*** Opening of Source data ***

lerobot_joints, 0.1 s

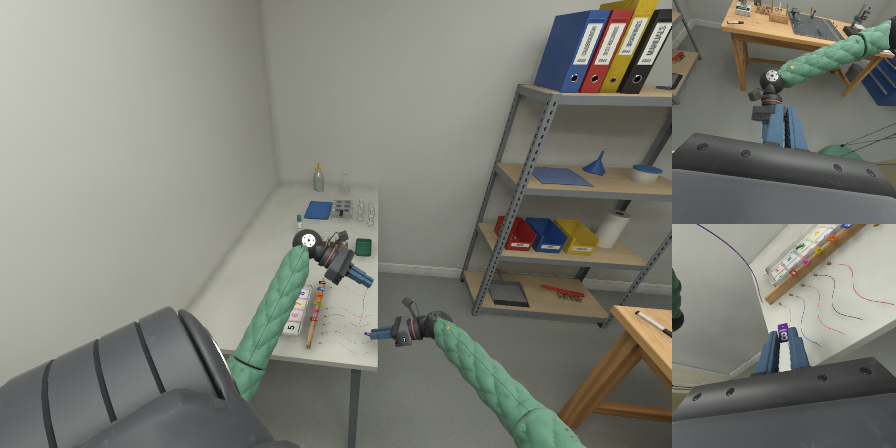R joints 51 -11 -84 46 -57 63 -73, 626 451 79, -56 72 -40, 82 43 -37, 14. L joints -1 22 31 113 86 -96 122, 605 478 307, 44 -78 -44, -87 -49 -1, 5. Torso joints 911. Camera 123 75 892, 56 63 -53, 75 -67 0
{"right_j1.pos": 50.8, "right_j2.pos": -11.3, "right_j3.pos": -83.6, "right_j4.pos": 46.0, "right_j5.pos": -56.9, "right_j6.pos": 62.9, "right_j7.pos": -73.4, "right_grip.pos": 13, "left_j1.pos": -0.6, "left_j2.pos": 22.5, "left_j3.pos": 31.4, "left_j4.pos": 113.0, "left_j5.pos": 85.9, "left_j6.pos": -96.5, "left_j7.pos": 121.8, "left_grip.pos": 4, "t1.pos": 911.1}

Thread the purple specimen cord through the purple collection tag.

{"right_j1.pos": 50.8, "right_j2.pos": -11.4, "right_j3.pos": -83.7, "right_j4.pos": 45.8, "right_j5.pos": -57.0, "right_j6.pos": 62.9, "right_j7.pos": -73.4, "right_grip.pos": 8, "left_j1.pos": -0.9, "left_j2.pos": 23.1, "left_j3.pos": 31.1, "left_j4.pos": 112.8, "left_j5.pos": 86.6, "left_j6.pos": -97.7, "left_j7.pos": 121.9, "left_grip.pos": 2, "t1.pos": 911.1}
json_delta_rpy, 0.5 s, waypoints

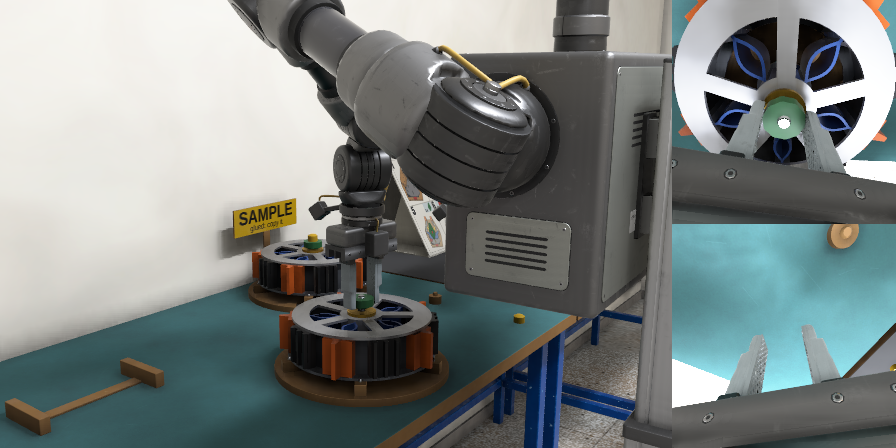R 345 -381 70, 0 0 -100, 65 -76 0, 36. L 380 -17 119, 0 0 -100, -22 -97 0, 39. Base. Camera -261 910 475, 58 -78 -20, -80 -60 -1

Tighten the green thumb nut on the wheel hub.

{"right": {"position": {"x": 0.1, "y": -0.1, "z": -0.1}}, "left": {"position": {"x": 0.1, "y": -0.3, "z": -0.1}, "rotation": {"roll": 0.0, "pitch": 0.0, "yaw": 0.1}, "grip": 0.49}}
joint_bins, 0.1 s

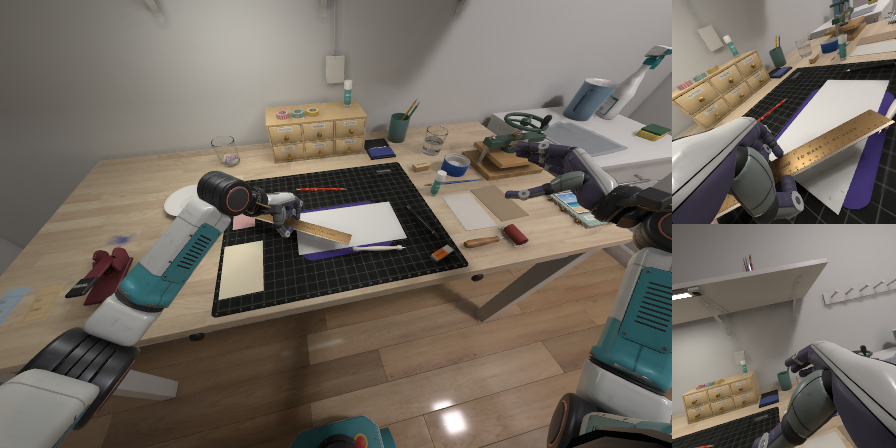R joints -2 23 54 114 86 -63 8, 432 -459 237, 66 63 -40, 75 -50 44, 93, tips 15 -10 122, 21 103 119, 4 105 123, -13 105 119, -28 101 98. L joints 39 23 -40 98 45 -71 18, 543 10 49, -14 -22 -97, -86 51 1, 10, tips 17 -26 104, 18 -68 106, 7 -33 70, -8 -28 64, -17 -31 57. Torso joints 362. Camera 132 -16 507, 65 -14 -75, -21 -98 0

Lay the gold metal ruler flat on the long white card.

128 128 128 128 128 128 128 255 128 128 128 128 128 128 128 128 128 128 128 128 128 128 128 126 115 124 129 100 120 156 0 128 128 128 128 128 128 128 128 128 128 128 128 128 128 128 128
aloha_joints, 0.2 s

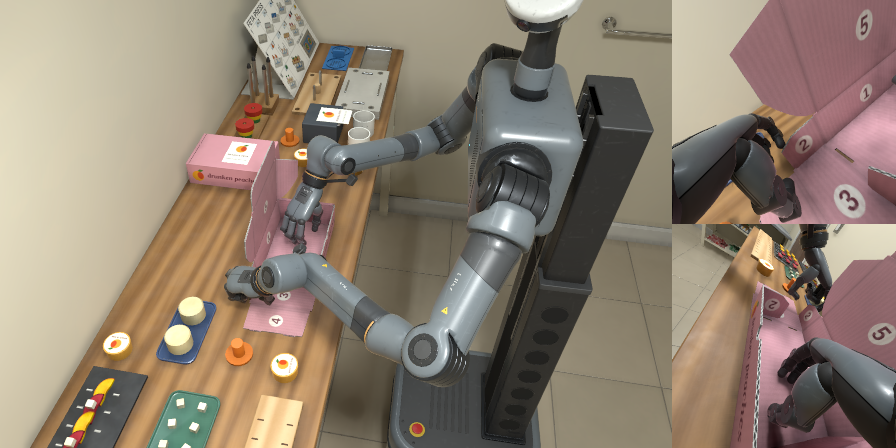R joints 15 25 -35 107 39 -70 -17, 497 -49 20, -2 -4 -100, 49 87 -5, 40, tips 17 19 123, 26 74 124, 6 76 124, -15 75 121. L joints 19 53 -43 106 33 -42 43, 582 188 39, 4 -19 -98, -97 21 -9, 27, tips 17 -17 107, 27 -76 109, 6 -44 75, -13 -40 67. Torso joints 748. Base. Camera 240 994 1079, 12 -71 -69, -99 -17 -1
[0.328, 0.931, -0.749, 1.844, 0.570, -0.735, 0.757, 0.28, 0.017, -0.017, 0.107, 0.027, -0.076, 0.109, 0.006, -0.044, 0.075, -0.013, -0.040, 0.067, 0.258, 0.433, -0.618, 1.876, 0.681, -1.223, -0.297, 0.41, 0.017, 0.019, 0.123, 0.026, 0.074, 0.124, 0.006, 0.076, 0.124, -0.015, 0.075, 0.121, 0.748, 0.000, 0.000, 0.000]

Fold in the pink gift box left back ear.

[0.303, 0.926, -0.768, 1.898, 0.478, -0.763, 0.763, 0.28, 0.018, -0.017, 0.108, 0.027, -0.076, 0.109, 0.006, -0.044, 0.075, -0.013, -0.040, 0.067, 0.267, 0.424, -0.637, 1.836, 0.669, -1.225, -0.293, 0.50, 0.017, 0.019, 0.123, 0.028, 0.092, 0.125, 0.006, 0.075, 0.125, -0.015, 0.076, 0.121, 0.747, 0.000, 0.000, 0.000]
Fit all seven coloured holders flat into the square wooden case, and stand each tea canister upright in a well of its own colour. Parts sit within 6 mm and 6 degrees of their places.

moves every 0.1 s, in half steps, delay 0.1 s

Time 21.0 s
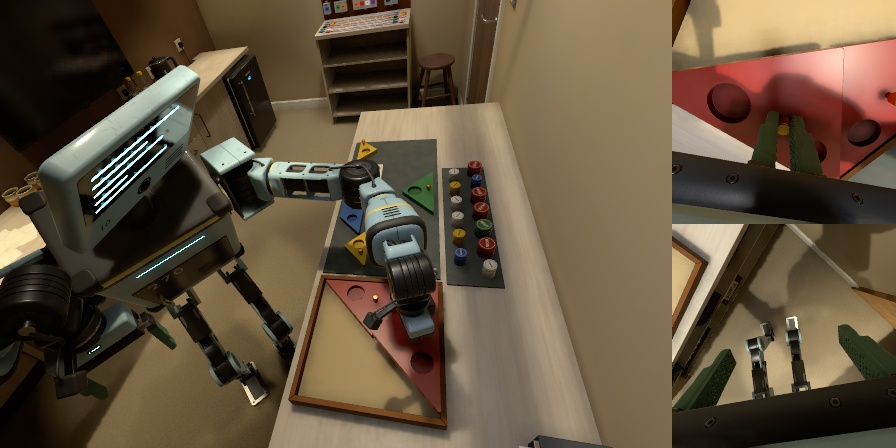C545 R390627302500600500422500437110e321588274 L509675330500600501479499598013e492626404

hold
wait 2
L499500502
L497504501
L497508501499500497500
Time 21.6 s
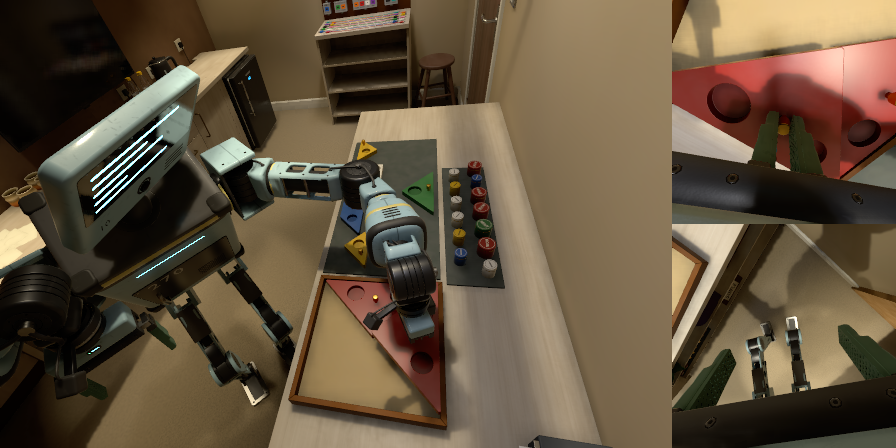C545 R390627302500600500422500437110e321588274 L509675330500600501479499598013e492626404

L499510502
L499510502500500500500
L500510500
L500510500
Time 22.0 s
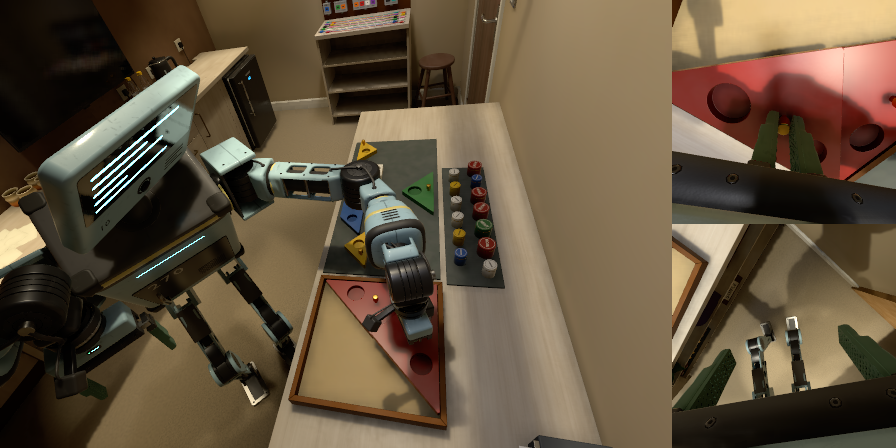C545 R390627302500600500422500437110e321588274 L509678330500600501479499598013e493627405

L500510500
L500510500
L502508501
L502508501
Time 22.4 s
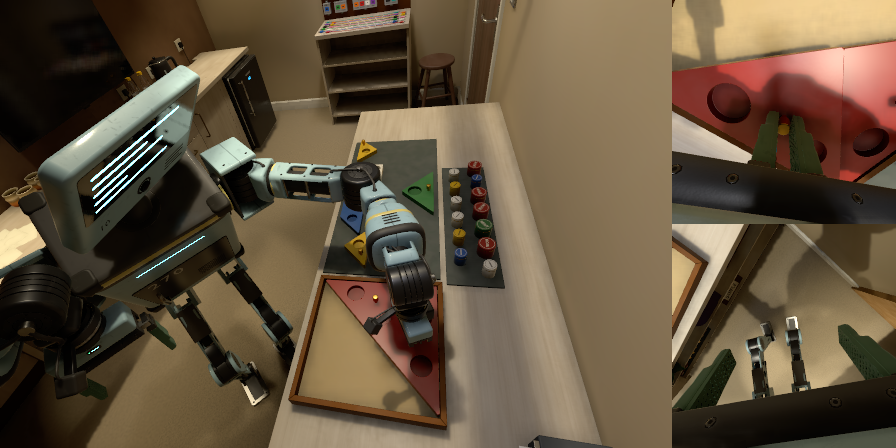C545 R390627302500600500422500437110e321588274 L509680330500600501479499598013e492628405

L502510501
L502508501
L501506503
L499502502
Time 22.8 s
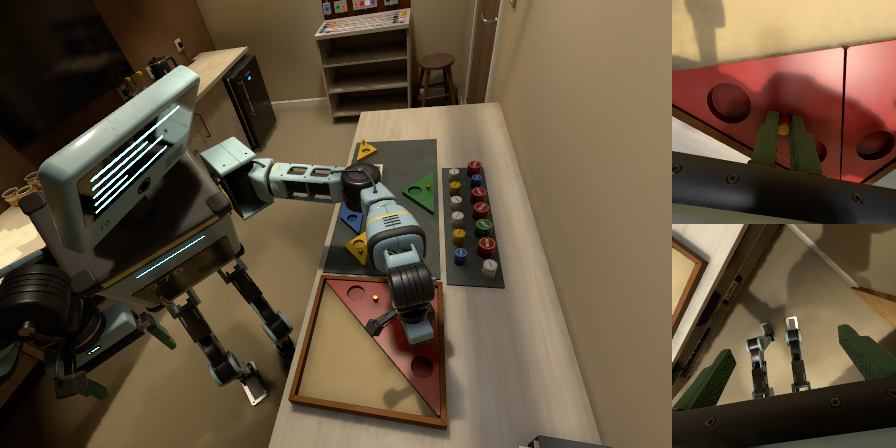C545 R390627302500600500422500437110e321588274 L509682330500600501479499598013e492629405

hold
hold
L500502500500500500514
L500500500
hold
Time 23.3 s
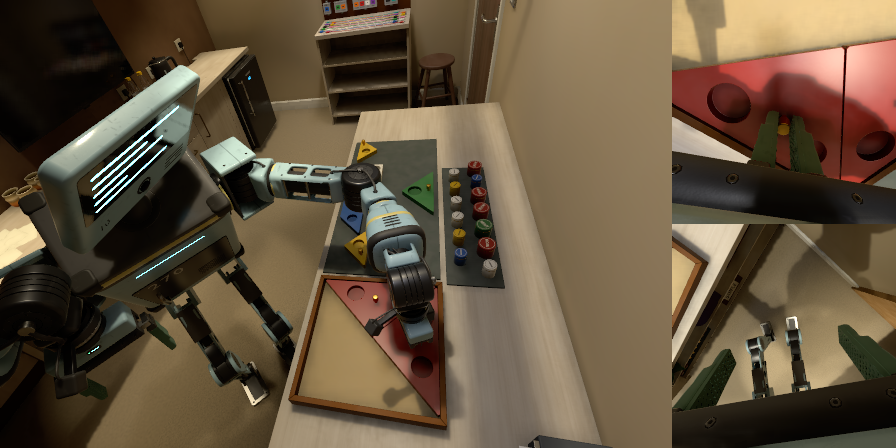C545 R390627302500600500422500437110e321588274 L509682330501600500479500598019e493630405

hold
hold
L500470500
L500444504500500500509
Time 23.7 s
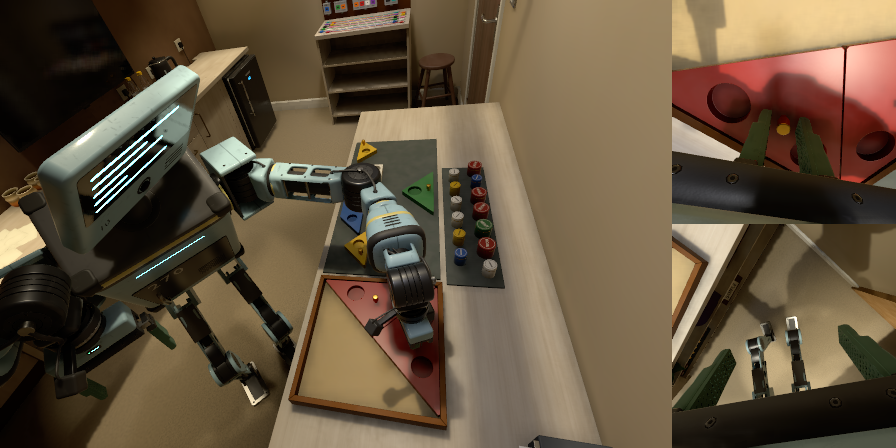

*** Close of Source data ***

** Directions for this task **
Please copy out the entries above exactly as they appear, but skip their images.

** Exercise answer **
lerobot_joints, 0.1 s

R joints 51 -11 -84 46 -57 63 -73, 626 451 79, -56 72 -40, 82 43 -37, 14. L joints -1 22 31 113 86 -96 122, 605 478 307, 44 -78 -44, -87 -49 -1, 5. Torso joints 911. Camera 123 75 892, 56 63 -53, 75 -67 0
{"right_j1.pos": 50.8, "right_j2.pos": -11.3, "right_j3.pos": -83.6, "right_j4.pos": 46.0, "right_j5.pos": -56.9, "right_j6.pos": 62.9, "right_j7.pos": -73.4, "right_grip.pos": 13, "left_j1.pos": -0.6, "left_j2.pos": 22.5, "left_j3.pos": 31.4, "left_j4.pos": 113.0, "left_j5.pos": 85.9, "left_j6.pos": -96.5, "left_j7.pos": 121.8, "left_grip.pos": 4, "t1.pos": 911.1}

Thread the purple specimen cord through the purple collection tag.

{"right_j1.pos": 50.8, "right_j2.pos": -11.4, "right_j3.pos": -83.7, "right_j4.pos": 45.8, "right_j5.pos": -57.0, "right_j6.pos": 62.9, "right_j7.pos": -73.4, "right_grip.pos": 8, "left_j1.pos": -0.9, "left_j2.pos": 23.1, "left_j3.pos": 31.1, "left_j4.pos": 112.8, "left_j5.pos": 86.6, "left_j6.pos": -97.7, "left_j7.pos": 121.9, "left_grip.pos": 2, "t1.pos": 911.1}
json_delta_rpy, 0.5 s, waypoints

R 345 -381 70, 0 0 -100, 65 -76 0, 36. L 380 -17 119, 0 0 -100, -22 -97 0, 39. Base. Camera -261 910 475, 58 -78 -20, -80 -60 -1

Tighten the green thumb nut on the wheel hub.

{"right": {"position": {"x": 0.1, "y": -0.1, "z": -0.1}}, "left": {"position": {"x": 0.1, "y": -0.3, "z": -0.1}, "rotation": {"roll": 0.0, "pitch": 0.0, "yaw": 0.1}, "grip": 0.49}}
joint_bins, 0.1 s

R joints -2 23 54 114 86 -63 8, 432 -459 237, 66 63 -40, 75 -50 44, 93, tips 15 -10 122, 21 103 119, 4 105 123, -13 105 119, -28 101 98. L joints 39 23 -40 98 45 -71 18, 543 10 49, -14 -22 -97, -86 51 1, 10, tips 17 -26 104, 18 -68 106, 7 -33 70, -8 -28 64, -17 -31 57. Torso joints 362. Camera 132 -16 507, 65 -14 -75, -21 -98 0

Lay the gold metal ruler flat on the long white card.

128 128 128 128 128 128 128 255 128 128 128 128 128 128 128 128 128 128 128 128 128 128 128 126 115 124 129 100 120 156 0 128 128 128 128 128 128 128 128 128 128 128 128 128 128 128 128
aloha_joints, 0.2 s

R joints 15 25 -35 107 39 -70 -17, 497 -49 20, -2 -4 -100, 49 87 -5, 40, tips 17 19 123, 26 74 124, 6 76 124, -15 75 121. L joints 19 53 -43 106 33 -42 43, 582 188 39, 4 -19 -98, -97 21 -9, 27, tips 17 -17 107, 27 -76 109, 6 -44 75, -13 -40 67. Torso joints 748. Base. Camera 240 994 1079, 12 -71 -69, -99 -17 -1
[0.328, 0.931, -0.749, 1.844, 0.570, -0.735, 0.757, 0.28, 0.017, -0.017, 0.107, 0.027, -0.076, 0.109, 0.006, -0.044, 0.075, -0.013, -0.040, 0.067, 0.258, 0.433, -0.618, 1.876, 0.681, -1.223, -0.297, 0.41, 0.017, 0.019, 0.123, 0.026, 0.074, 0.124, 0.006, 0.076, 0.124, -0.015, 0.075, 0.121, 0.748, 0.000, 0.000, 0.000]

Fold in the pink gift box left back ear.

[0.303, 0.926, -0.768, 1.898, 0.478, -0.763, 0.763, 0.28, 0.018, -0.017, 0.108, 0.027, -0.076, 0.109, 0.006, -0.044, 0.075, -0.013, -0.040, 0.067, 0.267, 0.424, -0.637, 1.836, 0.669, -1.225, -0.293, 0.50, 0.017, 0.019, 0.123, 0.028, 0.092, 0.125, 0.006, 0.075, 0.125, -0.015, 0.076, 0.121, 0.747, 0.000, 0.000, 0.000]
Fit all seven coloured holders flat into the square wooden case, and stand each tea canister upright in a well of its own colour. Parts sit within 6 mm and 6 degrees of their places.

moves every 0.1 s, in half steps, delay 0.1 s

Time 21.0 s
C545 R390627302500600500422500437110e321588274 L509675330500600501479499598013e492626404

hold
wait 2
L499500502
L497504501
L497508501499500497500
Time 21.6 s
C545 R390627302500600500422500437110e321588274 L509675330500600501479499598013e492626404

L499510502
L499510502500500500500
L500510500
L500510500
Time 22.0 s
C545 R390627302500600500422500437110e321588274 L509678330500600501479499598013e493627405

L500510500
L500510500
L502508501
L502508501
Time 22.4 s
C545 R390627302500600500422500437110e321588274 L509680330500600501479499598013e492628405

L502510501
L502508501
L501506503
L499502502
Time 22.8 s
C545 R390627302500600500422500437110e321588274 L509682330500600501479499598013e492629405

hold
hold
L500502500500500500514
L500500500
hold
Time 23.3 s
C545 R390627302500600500422500437110e321588274 L509682330501600500479500598019e493630405

hold
hold
L500470500
L500444504500500500509
Time 23.7 s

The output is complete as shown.